The Role of State Corporations in the Russian Economy
“What is the condition of state capitalism and state corporations in Russia today?” asked Anders Aslund, Senior Fellow, Peterson Institute for International Economics, and former Research Scholar, Kennan Institute at a 1 October 2012 lecture at the Kennan Institute. It is a question made even more relevant by analysts who argue that state capitalism is on the rise throughout the world, and that such a rise would be accelerated by an American withdrawal from the world stage.
There are three criteria for state capitalism: substantial state ownership in enterprises; direct government involvement in those enterprises; and an otherwise capitalist system where most enterprises are privately held and operate in market conditions. Russia meets them all. Aslund noted that the state owns two-thirds of the market capitalization in the Russian stock market. However, that ownership is mainly limited to four industries: energy (oil, gas, and electricity), banks, defense industries, and transportation. There is little state ownership in most other sectors in the Russian economy, including consumer goods, non-defense manufacturing, agriculture, insurance, and services.
According to Aslund, a combination of historical accident and strong insider interests helped shape the current configuration of Russian state capitalism. For example, Russia’s prime minister during much of the 1990s, Viktor Chernomyrdin, came from Gazprom, and he worked to keep the gas industry a state monopoly under his control. The oil industry experienced a significant return to state control with the 2004 confiscation of Yukos assets and their subsequent transfer to state-controlled Rosneft.

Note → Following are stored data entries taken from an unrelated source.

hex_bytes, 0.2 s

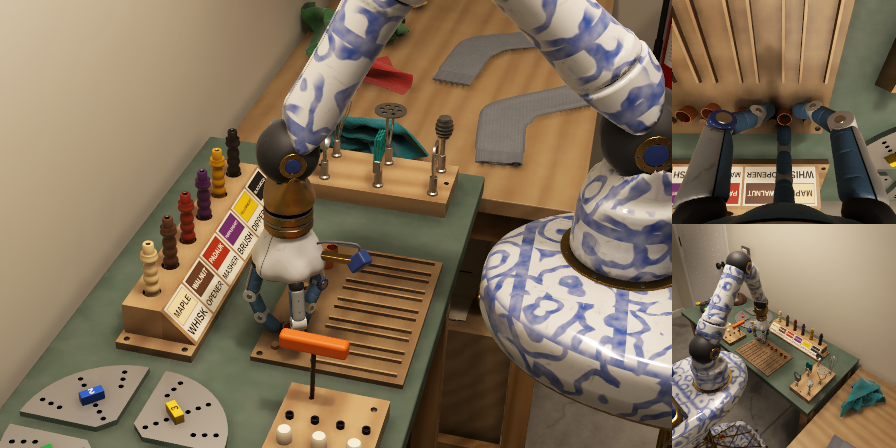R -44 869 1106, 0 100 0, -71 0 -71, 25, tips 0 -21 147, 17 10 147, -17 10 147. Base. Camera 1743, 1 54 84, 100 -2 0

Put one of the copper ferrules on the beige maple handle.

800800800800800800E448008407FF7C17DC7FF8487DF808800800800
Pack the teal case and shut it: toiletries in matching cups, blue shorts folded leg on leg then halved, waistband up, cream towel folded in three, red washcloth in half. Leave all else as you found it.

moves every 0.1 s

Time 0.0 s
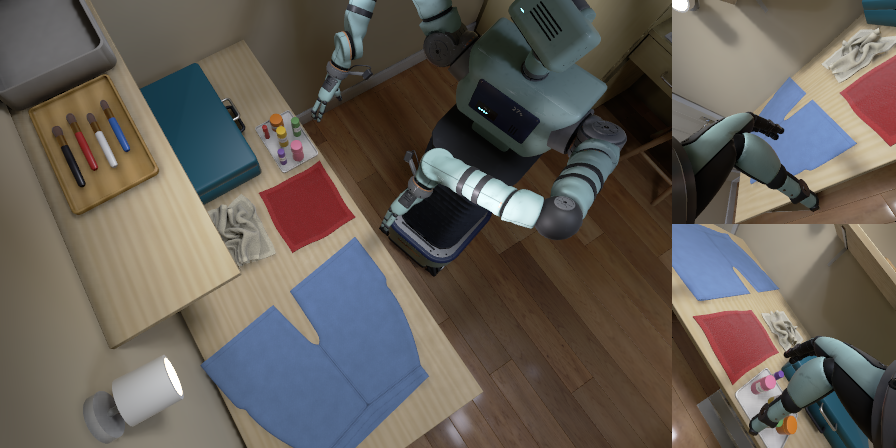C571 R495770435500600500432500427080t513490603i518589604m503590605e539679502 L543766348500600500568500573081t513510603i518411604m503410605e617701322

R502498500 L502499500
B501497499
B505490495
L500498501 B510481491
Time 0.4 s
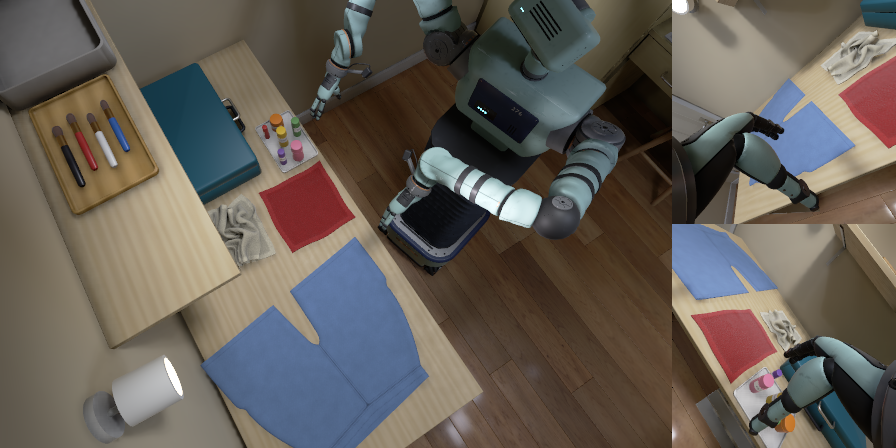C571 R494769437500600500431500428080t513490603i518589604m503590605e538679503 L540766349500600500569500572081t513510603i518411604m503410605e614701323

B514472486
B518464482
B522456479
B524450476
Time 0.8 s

Russia’s 1998 financial crisis, which caused the collapse of several large private banks, led to a great increase in the state controlled financial institutions because of central bank preference. Russia’s privatization efforts never extended to a number of transportation firms, and transport commonly has government involvement in many other countries, Aslund noted.
Russian state corporations enjoy definite advantages within Russia. They have access to cheap credit (from state-controlled financial institutions) that other companies do not have. They also enjoy an implicit state guarantee for their debts and other activities. Perhaps most importantly, according to Aslund, they function as a mechanism of political control and rent extraction in Putin’s system of vertical power by enriching allies and neutralizing any opposition (such as Yukos’ former owner, Mikhail Khodorkovsky).

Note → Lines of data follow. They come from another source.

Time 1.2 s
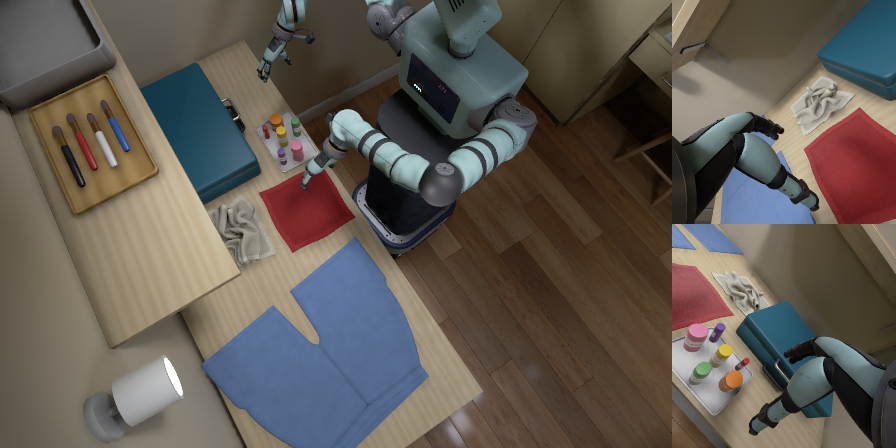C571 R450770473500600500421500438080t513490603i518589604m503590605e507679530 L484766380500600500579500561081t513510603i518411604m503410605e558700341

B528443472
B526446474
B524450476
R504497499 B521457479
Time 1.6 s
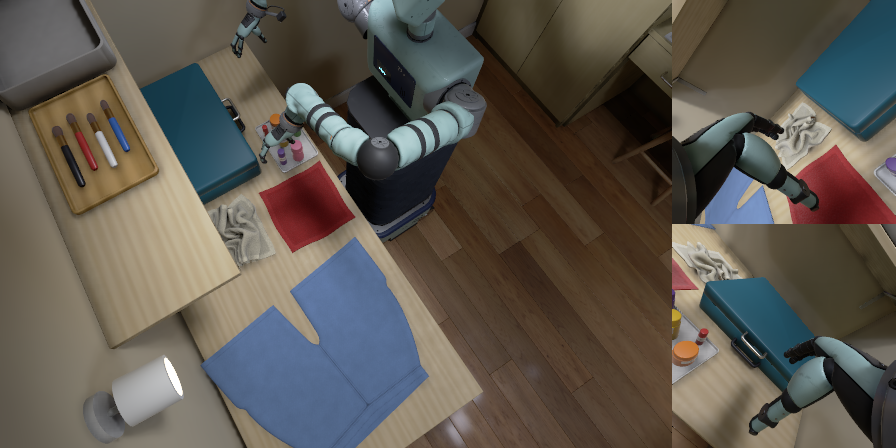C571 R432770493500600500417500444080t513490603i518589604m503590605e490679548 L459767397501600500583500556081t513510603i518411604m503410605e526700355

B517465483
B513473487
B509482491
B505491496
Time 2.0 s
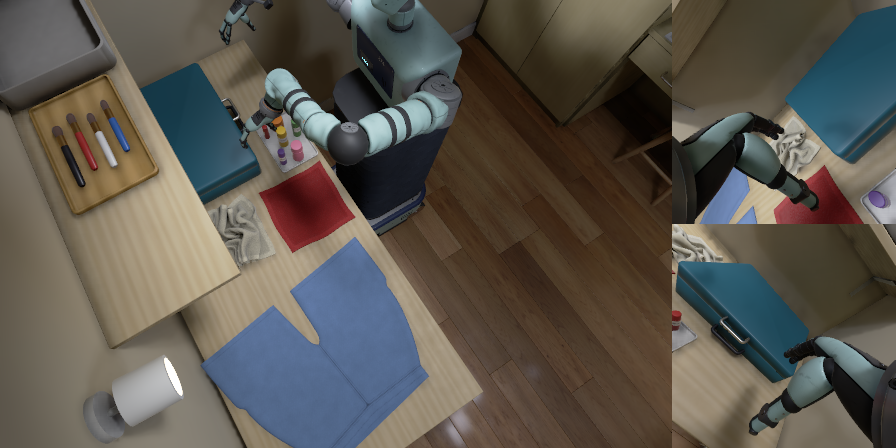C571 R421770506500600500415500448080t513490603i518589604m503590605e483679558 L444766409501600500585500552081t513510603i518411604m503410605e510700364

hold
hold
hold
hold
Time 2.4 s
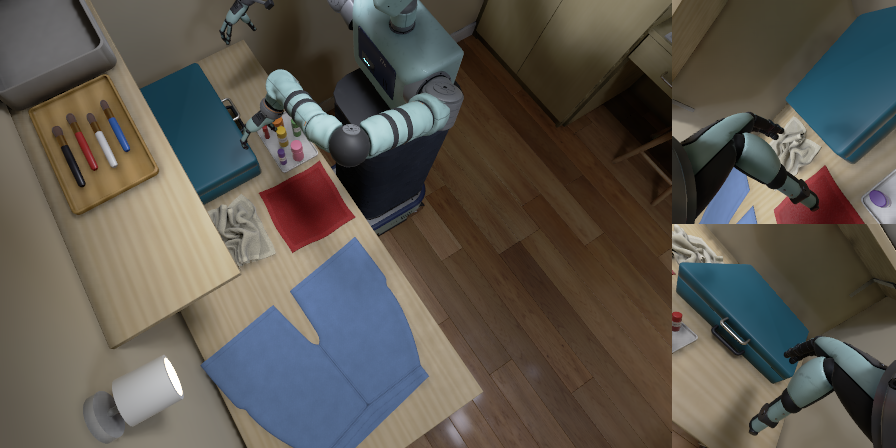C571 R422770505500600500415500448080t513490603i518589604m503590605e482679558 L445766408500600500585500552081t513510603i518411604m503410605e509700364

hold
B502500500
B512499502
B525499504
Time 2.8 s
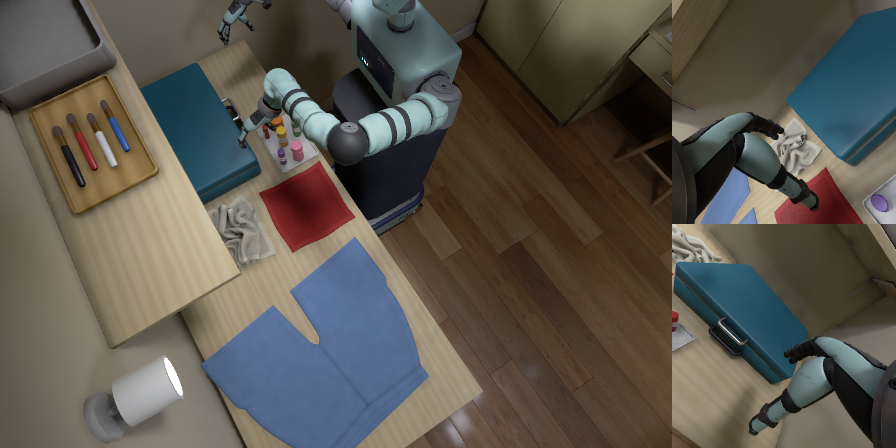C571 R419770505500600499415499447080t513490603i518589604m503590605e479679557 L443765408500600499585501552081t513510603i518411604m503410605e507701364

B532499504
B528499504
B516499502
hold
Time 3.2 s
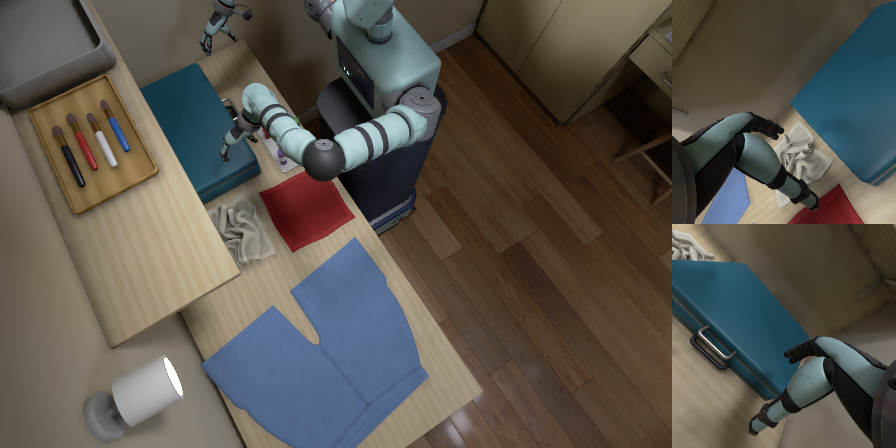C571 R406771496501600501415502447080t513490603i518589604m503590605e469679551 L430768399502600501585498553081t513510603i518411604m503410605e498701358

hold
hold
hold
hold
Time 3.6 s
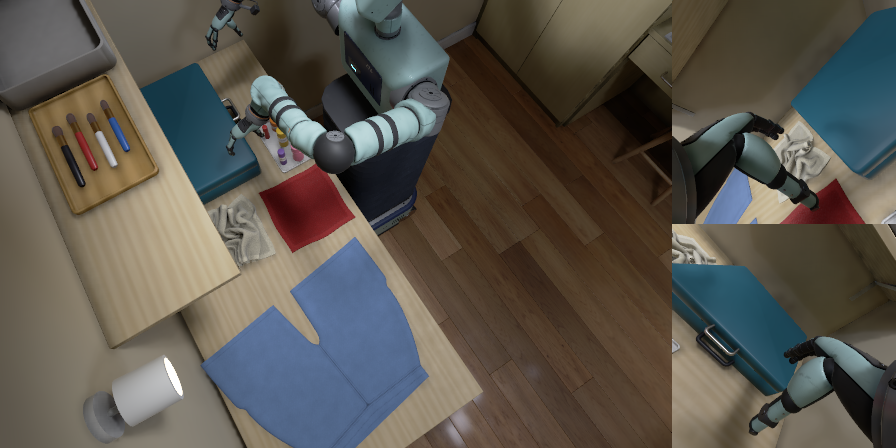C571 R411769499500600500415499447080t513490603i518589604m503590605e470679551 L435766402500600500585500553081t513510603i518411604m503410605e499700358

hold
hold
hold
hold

The entire system, Aslund contended, has only been possible thanks to a long commodity boom that keeps natural resource prices high and provides the state with the resources necessary to pursue its state capitalism strategy. It is a strategy devoid of ideology—in fact, Putin advocates privatization and not socialism. Instead, the actual government strategy is focused on consolidating, maintaining, and expanding political and economic power for the ruling elites through the control of select industries and enterprises.
There is no pretense of generating economic benefits, Aslund said, and the proof is in the market valuations of the various state controlled enterprises. The average price-earnings ratio (share price divided by net profits per share) on the Standard and Poors index is usually 13. The current average for Russian state corporations is 5.7, and the valuation for the most politicized state enterprises are 2.9 for Gazprom and 1.8 for Transneft. These low valuations, and the size of the enterprises involved, account for the overall low valuation of the entire Russian stock market, Aslund observed.

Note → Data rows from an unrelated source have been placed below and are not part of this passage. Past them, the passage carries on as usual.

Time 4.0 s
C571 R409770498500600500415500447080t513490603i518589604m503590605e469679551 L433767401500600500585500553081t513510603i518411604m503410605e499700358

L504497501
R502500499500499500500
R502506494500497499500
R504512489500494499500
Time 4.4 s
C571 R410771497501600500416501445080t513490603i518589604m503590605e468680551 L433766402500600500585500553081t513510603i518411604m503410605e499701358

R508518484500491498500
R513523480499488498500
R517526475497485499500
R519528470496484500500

Despite their low valuations, Russian state corporations are able to succeed and thrive in their own way, and provide rents to the ruling elites, because they are not exposed to competitive pressure. The defense and transport sectors are monopolies. State banks are able to expand at the expense of more efficient private banks because of their access to cheap credits and a de facto state guarantee. Rosneft is still benefiting from the windfall of the confiscated Yukos assets. The outlier among the Russian state corporations, Aslund contended, is now Gazprom.
Gazprom is the now the weakest Russian state corporation because it is exposed to competitive pricing in its exports to the European Union. With the advent of shale gas production in the United States, worldwide liquefied natural gas (LNG) capacity that had been brought online for the U.S. market was freed up to go to Europe. As a consequence, the spot price for natural gas in Europe plummeted and reduced demand for Gazprom’s pipeline gas. Gazprom is suffering from other pressures, including a European anti-trust suit over the company’s differential pricing schemes, which Aslund predicted would end in a defeat for Gazprom. The likely result of these and other pressures over time is that Gazprom’s profits be wiped out, Aslund argued, which will directly affect the Kremlin that relies on rents extracted from the company.
Gazprom could take many steps to improve its position, Aslund suggested, such as shutting down mega-projects, selling off non-core assets, separating transportation from production, and dividing its production into separate medium-sized companies. But none of these actions are likely since they would reduce rent delivery to Kremlin insiders.
Gazprom’s unfolding crisis holds the key for the future of state capitalism in Russia, concluded Aslund. Current trends are placing tremendous pressure on Gazprom, and it will steadily lose its ability to deliver rents to the ruling elites. It would take a large external energy shock, such as a conflagration in Iran, to restore the revenue flow that Gazrpom is steadily losing. Eventually, according to Aslund, “without rents from Gazprom, the Kremlin will have little reason to retain it as a state corporation, and state capitalism itself may dwindle.”